Christopher Harrison

Re: Critical Mass on life on other planets (TNE #433). It would be amazing to find “life” elsewhere, personally I think it’s daft to think it doesn’t exist. But isn’t it totally academic? Even if we found “life” existed on a planet around one of our nearest neighbouring stars, communication would be virtually impossible, taking thousands of years simply to get a reply.

There is abundant life on our own planet, but how many of the species here can we communicate with? Most of the time, we can’t even communicate with each other.
Steve Buch

Re: Letters on the Supreme Court judgment (TNE #433). For the many trans loved ones in my life, the ruling has brought mixed feelings. They are not so worried about the specifics, nor are they worried about bathrooms or changing rooms. 

Instead, they are tired.
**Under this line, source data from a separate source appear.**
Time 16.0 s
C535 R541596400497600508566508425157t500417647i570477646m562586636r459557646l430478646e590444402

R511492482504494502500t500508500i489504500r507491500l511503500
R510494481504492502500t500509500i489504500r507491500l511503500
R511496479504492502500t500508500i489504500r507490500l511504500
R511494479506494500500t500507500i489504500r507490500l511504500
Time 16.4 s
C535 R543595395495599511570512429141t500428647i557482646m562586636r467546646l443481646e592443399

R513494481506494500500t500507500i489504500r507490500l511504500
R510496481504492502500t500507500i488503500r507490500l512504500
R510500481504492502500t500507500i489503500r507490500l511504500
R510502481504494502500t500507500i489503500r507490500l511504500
Exhausted. Because every time trans rights get more press coverage, and it is never in their favour, they face more violence from strangers in public. 

I only hope we can change minds and hearts just like the gay liberation movement, but this seems so much harder for the public to accept.
Sam M Buch

Josh Barrie on the lunacy of supermarket food in Gibraltar (TNE #432) was a superb read. How reassuring to encounter a shared sense of frustration and futility over the stupidity of humankind.